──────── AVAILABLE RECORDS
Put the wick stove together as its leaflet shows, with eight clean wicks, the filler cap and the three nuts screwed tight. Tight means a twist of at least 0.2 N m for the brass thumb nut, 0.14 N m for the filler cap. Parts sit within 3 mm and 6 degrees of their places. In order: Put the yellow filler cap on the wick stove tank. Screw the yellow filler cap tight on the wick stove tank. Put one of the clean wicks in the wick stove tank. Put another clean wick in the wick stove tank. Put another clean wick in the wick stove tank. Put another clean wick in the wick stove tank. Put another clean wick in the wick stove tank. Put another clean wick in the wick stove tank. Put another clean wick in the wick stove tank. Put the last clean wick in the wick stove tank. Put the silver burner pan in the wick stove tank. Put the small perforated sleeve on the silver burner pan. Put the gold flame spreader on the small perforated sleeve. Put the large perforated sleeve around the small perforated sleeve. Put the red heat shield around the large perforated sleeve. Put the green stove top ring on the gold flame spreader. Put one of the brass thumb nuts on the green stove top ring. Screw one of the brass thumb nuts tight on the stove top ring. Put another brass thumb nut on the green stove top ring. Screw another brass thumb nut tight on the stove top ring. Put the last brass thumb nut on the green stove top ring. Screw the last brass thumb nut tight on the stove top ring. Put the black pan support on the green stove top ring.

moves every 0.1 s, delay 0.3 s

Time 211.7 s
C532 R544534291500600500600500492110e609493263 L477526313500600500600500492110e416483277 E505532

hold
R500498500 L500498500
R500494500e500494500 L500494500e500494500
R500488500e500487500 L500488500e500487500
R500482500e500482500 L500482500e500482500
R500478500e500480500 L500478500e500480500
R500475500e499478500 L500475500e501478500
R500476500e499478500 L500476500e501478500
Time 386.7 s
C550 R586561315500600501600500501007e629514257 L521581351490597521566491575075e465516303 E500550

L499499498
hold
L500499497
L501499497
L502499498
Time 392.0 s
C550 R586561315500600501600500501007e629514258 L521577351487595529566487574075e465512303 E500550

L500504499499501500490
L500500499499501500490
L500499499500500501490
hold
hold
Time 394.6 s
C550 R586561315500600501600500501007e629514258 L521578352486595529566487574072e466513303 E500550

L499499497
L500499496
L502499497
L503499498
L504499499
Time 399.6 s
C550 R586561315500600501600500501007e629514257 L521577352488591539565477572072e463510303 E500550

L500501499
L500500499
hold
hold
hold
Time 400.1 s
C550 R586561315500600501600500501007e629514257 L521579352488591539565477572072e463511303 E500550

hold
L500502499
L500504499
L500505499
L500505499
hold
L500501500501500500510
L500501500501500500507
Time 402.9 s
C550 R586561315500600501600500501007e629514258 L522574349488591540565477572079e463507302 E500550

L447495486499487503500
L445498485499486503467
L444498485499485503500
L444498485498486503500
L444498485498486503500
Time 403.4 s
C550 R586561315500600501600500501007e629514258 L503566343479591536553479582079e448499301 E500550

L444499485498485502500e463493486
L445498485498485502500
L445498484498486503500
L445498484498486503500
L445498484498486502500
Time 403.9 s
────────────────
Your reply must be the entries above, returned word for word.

Put the wick stove together as its leaflet shows, with eight clean wicks, the filler cap and the three nuts screwed tight. Tight means a twist of at least 0.2 N m for the brass thumb nut, 0.14 N m for the filler cap. Parts sit within 3 mm and 6 degrees of their places. In order: Put the yellow filler cap on the wick stove tank. Screw the yellow filler cap tight on the wick stove tank. Put one of the clean wicks in the wick stove tank. Put another clean wick in the wick stove tank. Put another clean wick in the wick stove tank. Put another clean wick in the wick stove tank. Put another clean wick in the wick stove tank. Put another clean wick in the wick stove tank. Put another clean wick in the wick stove tank. Put the last clean wick in the wick stove tank. Put the silver burner pan in the wick stove tank. Put the small perforated sleeve on the silver burner pan. Put the gold flame spreader on the small perforated sleeve. Put the large perforated sleeve around the small perforated sleeve. Put the red heat shield around the large perforated sleeve. Put the green stove top ring on the gold flame spreader. Put one of the brass thumb nuts on the green stove top ring. Screw one of the brass thumb nuts tight on the stove top ring. Put another brass thumb nut on the green stove top ring. Screw another brass thumb nut tight on the stove top ring. Put the last brass thumb nut on the green stove top ring. Screw the last brass thumb nut tight on the stove top ring. Put the black pan support on the green stove top ring.

moves every 0.1 s, delay 0.3 s

Time 211.7 s
C532 R544534291500600500600500492110e609493263 L477526313500600500600500492110e416483277 E505532

hold
R500498500 L500498500
R500494500e500494500 L500494500e500494500
R500488500e500487500 L500488500e500487500
R500482500e500482500 L500482500e500482500
R500478500e500480500 L500478500e500480500
R500475500e499478500 L500475500e501478500
R500476500e499478500 L500476500e501478500
Time 386.7 s
C550 R586561315500600501600500501007e629514257 L521581351490597521566491575075e465516303 E500550

L499499498
hold
L500499497
L501499497
L502499498
Time 392.0 s
C550 R586561315500600501600500501007e629514258 L521577351487595529566487574075e465512303 E500550

L500504499499501500490
L500500499499501500490
L500499499500500501490
hold
hold
Time 394.6 s
C550 R586561315500600501600500501007e629514258 L521578352486595529566487574072e466513303 E500550

L499499497
L500499496
L502499497
L503499498
L504499499
Time 399.6 s
C550 R586561315500600501600500501007e629514257 L521577352488591539565477572072e463510303 E500550

L500501499
L500500499
hold
hold
hold
Time 400.1 s
C550 R586561315500600501600500501007e629514257 L521579352488591539565477572072e463511303 E500550

hold
L500502499
L500504499
L500505499
L500505499
hold
L500501500501500500510
L500501500501500500507
Time 402.9 s
C550 R586561315500600501600500501007e629514258 L522574349488591540565477572079e463507302 E500550

L447495486499487503500
L445498485499486503467
L444498485499485503500
L444498485498486503500
L444498485498486503500
Time 403.4 s
C550 R586561315500600501600500501007e629514258 L503566343479591536553479582079e448499301 E500550

L444499485498485502500e463493486
L445498485498485502500
L445498484498486503500
L445498484498486503500
L445498484498486502500
Time 403.9 s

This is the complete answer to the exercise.